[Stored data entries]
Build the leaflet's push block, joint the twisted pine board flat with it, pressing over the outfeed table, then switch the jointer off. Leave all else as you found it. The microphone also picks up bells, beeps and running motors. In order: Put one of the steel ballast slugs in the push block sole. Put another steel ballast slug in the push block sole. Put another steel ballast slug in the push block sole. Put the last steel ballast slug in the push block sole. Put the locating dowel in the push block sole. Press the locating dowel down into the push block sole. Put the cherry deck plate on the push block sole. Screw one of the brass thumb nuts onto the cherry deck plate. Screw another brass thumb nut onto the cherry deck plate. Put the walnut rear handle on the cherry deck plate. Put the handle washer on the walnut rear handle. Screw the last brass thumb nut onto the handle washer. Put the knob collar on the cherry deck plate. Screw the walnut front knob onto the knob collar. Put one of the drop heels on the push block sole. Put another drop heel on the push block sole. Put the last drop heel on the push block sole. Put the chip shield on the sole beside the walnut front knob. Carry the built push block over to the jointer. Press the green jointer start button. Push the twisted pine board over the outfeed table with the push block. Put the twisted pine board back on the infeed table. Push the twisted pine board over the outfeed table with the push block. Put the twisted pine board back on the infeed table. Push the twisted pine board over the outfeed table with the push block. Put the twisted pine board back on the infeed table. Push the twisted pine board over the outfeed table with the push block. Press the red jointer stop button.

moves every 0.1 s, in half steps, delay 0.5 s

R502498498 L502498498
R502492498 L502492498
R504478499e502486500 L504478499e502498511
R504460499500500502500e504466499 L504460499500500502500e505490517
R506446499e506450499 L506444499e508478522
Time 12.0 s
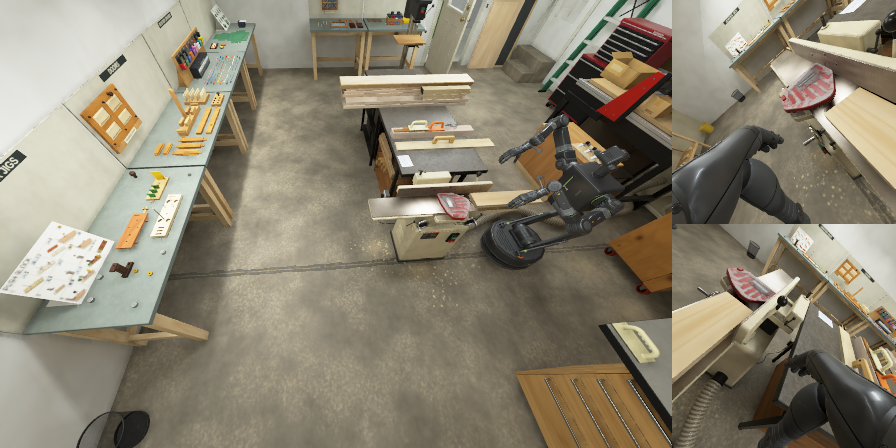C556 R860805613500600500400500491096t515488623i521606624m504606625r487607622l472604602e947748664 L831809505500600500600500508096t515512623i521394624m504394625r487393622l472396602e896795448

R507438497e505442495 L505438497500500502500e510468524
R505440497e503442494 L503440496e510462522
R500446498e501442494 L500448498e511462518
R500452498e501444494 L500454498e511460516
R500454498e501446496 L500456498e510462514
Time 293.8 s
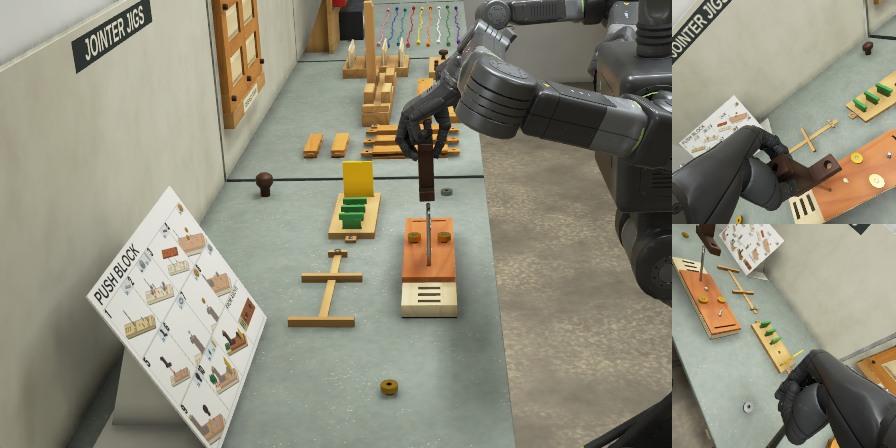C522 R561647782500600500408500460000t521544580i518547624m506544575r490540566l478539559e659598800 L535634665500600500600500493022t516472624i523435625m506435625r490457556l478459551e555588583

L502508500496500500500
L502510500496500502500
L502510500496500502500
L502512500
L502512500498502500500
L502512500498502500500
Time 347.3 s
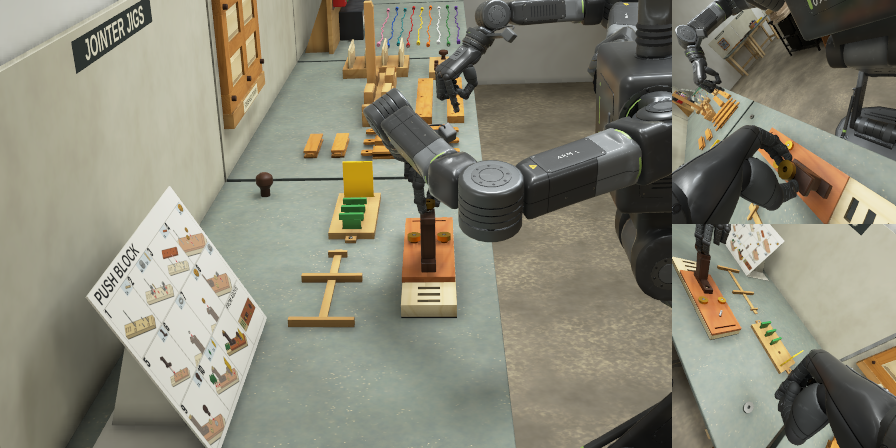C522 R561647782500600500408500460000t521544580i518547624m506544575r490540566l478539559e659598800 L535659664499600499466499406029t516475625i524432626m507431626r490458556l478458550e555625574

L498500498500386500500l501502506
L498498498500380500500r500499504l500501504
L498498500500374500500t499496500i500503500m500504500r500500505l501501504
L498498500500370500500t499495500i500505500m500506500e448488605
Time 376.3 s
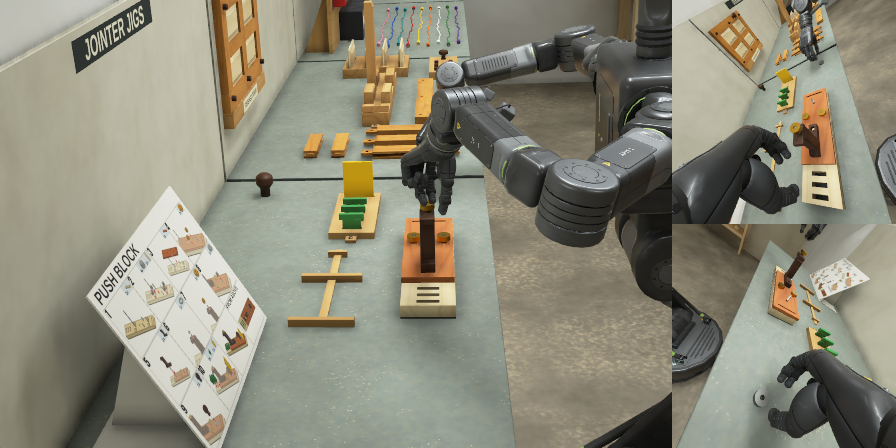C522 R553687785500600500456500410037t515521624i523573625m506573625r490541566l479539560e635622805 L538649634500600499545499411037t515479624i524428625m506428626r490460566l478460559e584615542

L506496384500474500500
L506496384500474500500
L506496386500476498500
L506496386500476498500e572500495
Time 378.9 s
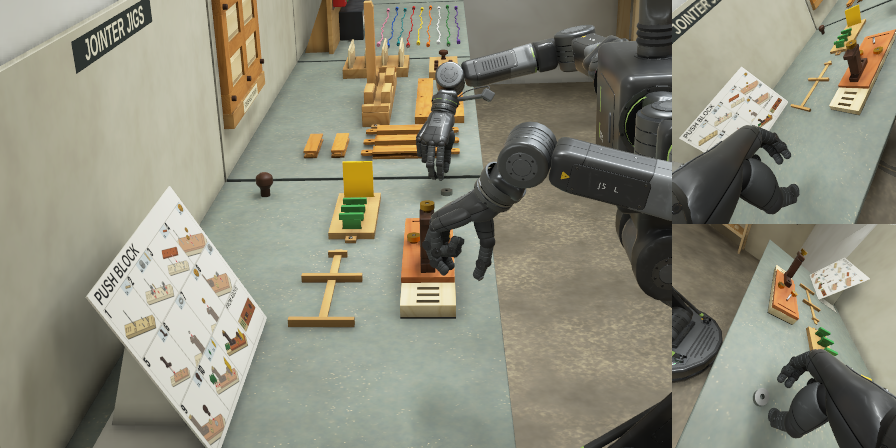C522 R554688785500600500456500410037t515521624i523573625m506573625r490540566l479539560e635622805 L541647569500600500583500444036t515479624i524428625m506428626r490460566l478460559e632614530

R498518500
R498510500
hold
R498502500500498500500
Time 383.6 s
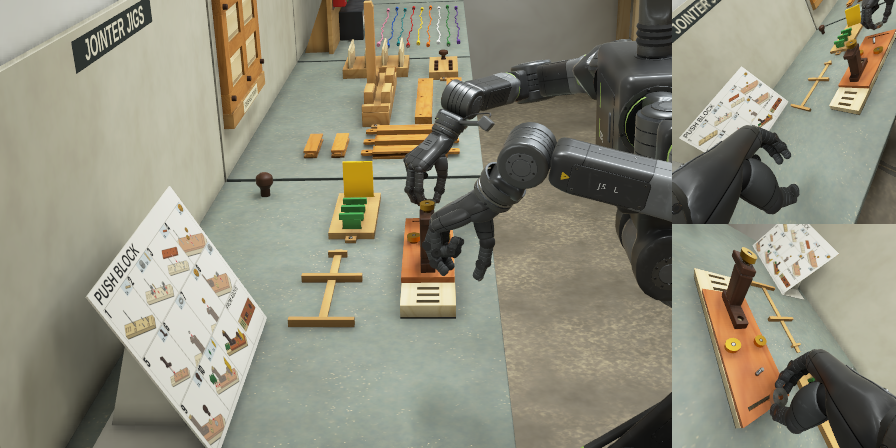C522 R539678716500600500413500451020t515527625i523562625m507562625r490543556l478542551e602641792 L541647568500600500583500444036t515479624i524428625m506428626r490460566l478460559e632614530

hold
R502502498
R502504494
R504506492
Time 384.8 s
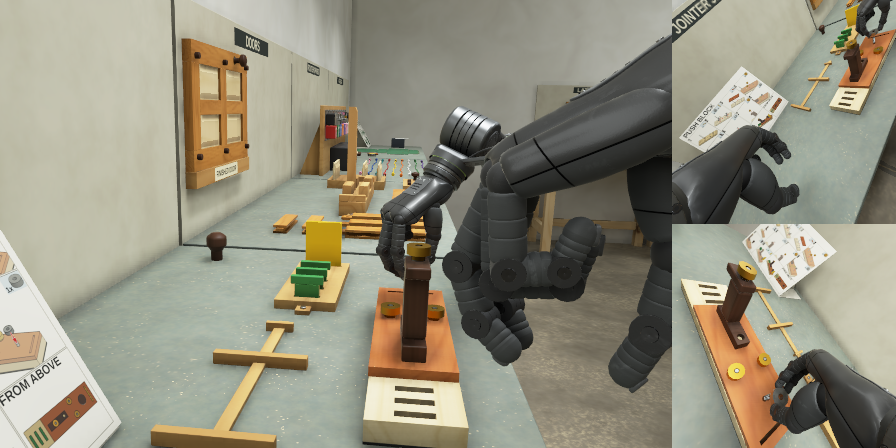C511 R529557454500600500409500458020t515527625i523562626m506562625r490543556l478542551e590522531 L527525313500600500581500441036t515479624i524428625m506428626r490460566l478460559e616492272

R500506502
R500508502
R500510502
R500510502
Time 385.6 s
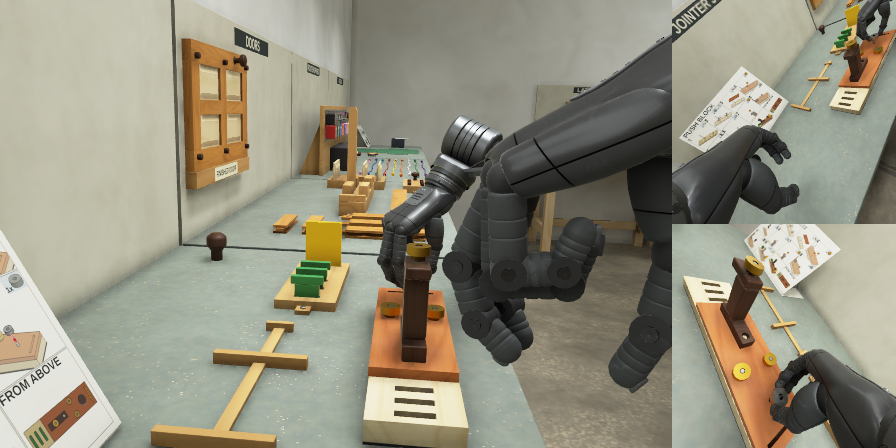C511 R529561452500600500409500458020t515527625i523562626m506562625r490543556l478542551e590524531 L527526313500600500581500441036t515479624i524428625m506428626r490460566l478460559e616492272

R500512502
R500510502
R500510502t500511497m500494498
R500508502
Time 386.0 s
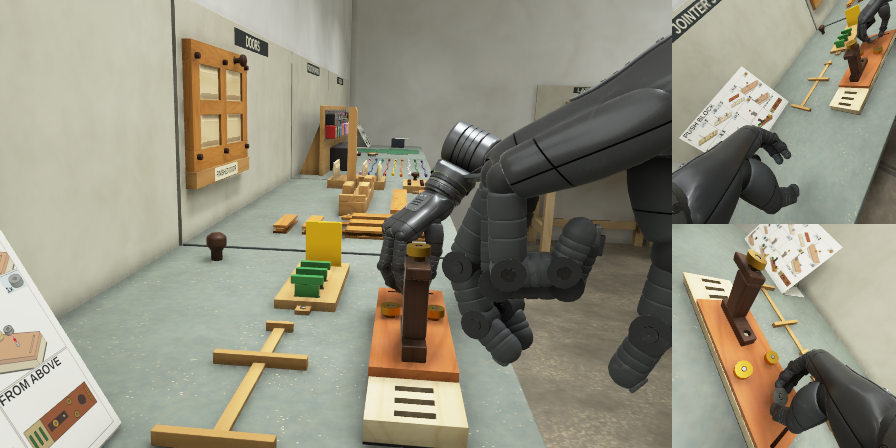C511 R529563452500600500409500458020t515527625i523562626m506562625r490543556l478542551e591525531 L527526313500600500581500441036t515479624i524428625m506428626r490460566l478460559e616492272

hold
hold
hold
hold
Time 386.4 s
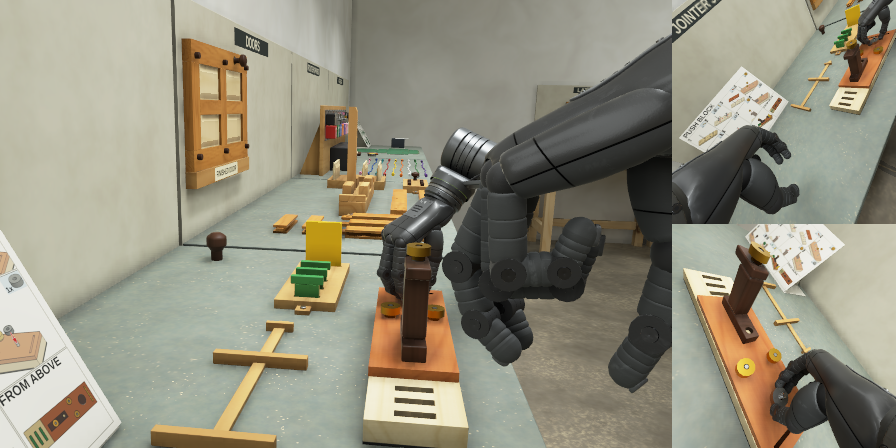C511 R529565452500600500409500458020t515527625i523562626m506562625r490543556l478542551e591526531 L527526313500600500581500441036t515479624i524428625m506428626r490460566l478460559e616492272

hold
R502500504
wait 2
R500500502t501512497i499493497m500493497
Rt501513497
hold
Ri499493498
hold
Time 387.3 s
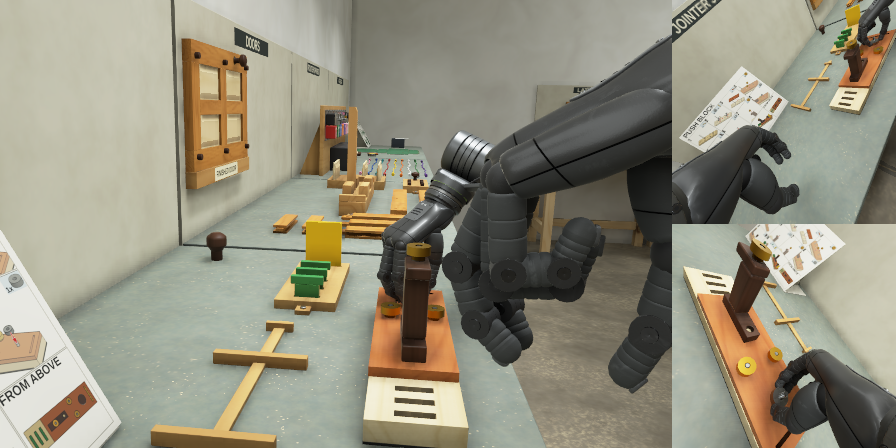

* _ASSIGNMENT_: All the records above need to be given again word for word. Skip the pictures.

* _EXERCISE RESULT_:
Build the leaflet's push block, joint the twisted pine board flat with it, pressing over the outfeed table, then switch the jointer off. Leave all else as you found it. The microphone also picks up bells, beeps and running motors. In order: Put one of the steel ballast slugs in the push block sole. Put another steel ballast slug in the push block sole. Put another steel ballast slug in the push block sole. Put the last steel ballast slug in the push block sole. Put the locating dowel in the push block sole. Press the locating dowel down into the push block sole. Put the cherry deck plate on the push block sole. Screw one of the brass thumb nuts onto the cherry deck plate. Screw another brass thumb nut onto the cherry deck plate. Put the walnut rear handle on the cherry deck plate. Put the handle washer on the walnut rear handle. Screw the last brass thumb nut onto the handle washer. Put the knob collar on the cherry deck plate. Screw the walnut front knob onto the knob collar. Put one of the drop heels on the push block sole. Put another drop heel on the push block sole. Put the last drop heel on the push block sole. Put the chip shield on the sole beside the walnut front knob. Carry the built push block over to the jointer. Press the green jointer start button. Push the twisted pine board over the outfeed table with the push block. Put the twisted pine board back on the infeed table. Push the twisted pine board over the outfeed table with the push block. Put the twisted pine board back on the infeed table. Push the twisted pine board over the outfeed table with the push block. Put the twisted pine board back on the infeed table. Push the twisted pine board over the outfeed table with the push block. Press the red jointer stop button.

moves every 0.1 s, in half steps, delay 0.5 s

R502498498 L502498498
R502492498 L502492498
R504478499e502486500 L504478499e502498511
R504460499500500502500e504466499 L504460499500500502500e505490517
R506446499e506450499 L506444499e508478522
Time 12.0 s
C556 R860805613500600500400500491096t515488623i521606624m504606625r487607622l472604602e947748664 L831809505500600500600500508096t515512623i521394624m504394625r487393622l472396602e896795448

R507438497e505442495 L505438497500500502500e510468524
R505440497e503442494 L503440496e510462522
R500446498e501442494 L500448498e511462518
R500452498e501444494 L500454498e511460516
R500454498e501446496 L500456498e510462514
Time 293.8 s
C522 R561647782500600500408500460000t521544580i518547624m506544575r490540566l478539559e659598800 L535634665500600500600500493022t516472624i523435625m506435625r490457556l478459551e555588583

L502508500496500500500
L502510500496500502500
L502510500496500502500
L502512500
L502512500498502500500
L502512500498502500500
Time 347.3 s
C522 R561647782500600500408500460000t521544580i518547624m506544575r490540566l478539559e659598800 L535659664499600499466499406029t516475625i524432626m507431626r490458556l478458550e555625574

L498500498500386500500l501502506
L498498498500380500500r500499504l500501504
L498498500500374500500t499496500i500503500m500504500r500500505l501501504
L498498500500370500500t499495500i500505500m500506500e448488605
Time 376.3 s
C522 R553687785500600500456500410037t515521624i523573625m506573625r490541566l479539560e635622805 L538649634500600499545499411037t515479624i524428625m506428626r490460566l478460559e584615542

L506496384500474500500
L506496384500474500500
L506496386500476498500
L506496386500476498500e572500495
Time 378.9 s
C522 R554688785500600500456500410037t515521624i523573625m506573625r490540566l479539560e635622805 L541647569500600500583500444036t515479624i524428625m506428626r490460566l478460559e632614530

R498518500
R498510500
hold
R498502500500498500500
Time 383.6 s
C522 R539678716500600500413500451020t515527625i523562625m507562625r490543556l478542551e602641792 L541647568500600500583500444036t515479624i524428625m506428626r490460566l478460559e632614530

hold
R502502498
R502504494
R504506492
Time 384.8 s
C511 R529557454500600500409500458020t515527625i523562626m506562625r490543556l478542551e590522531 L527525313500600500581500441036t515479624i524428625m506428626r490460566l478460559e616492272

R500506502
R500508502
R500510502
R500510502
Time 385.6 s
C511 R529561452500600500409500458020t515527625i523562626m506562625r490543556l478542551e590524531 L527526313500600500581500441036t515479624i524428625m506428626r490460566l478460559e616492272

R500512502
R500510502
R500510502t500511497m500494498
R500508502
Time 386.0 s
C511 R529563452500600500409500458020t515527625i523562626m506562625r490543556l478542551e591525531 L527526313500600500581500441036t515479624i524428625m506428626r490460566l478460559e616492272

hold
hold
hold
hold
Time 386.4 s
C511 R529565452500600500409500458020t515527625i523562626m506562625r490543556l478542551e591526531 L527526313500600500581500441036t515479624i524428625m506428626r490460566l478460559e616492272

hold
R502500504
wait 2
R500500502t501512497i499493497m500493497
Rt501513497
hold
Ri499493498
hold
Time 387.3 s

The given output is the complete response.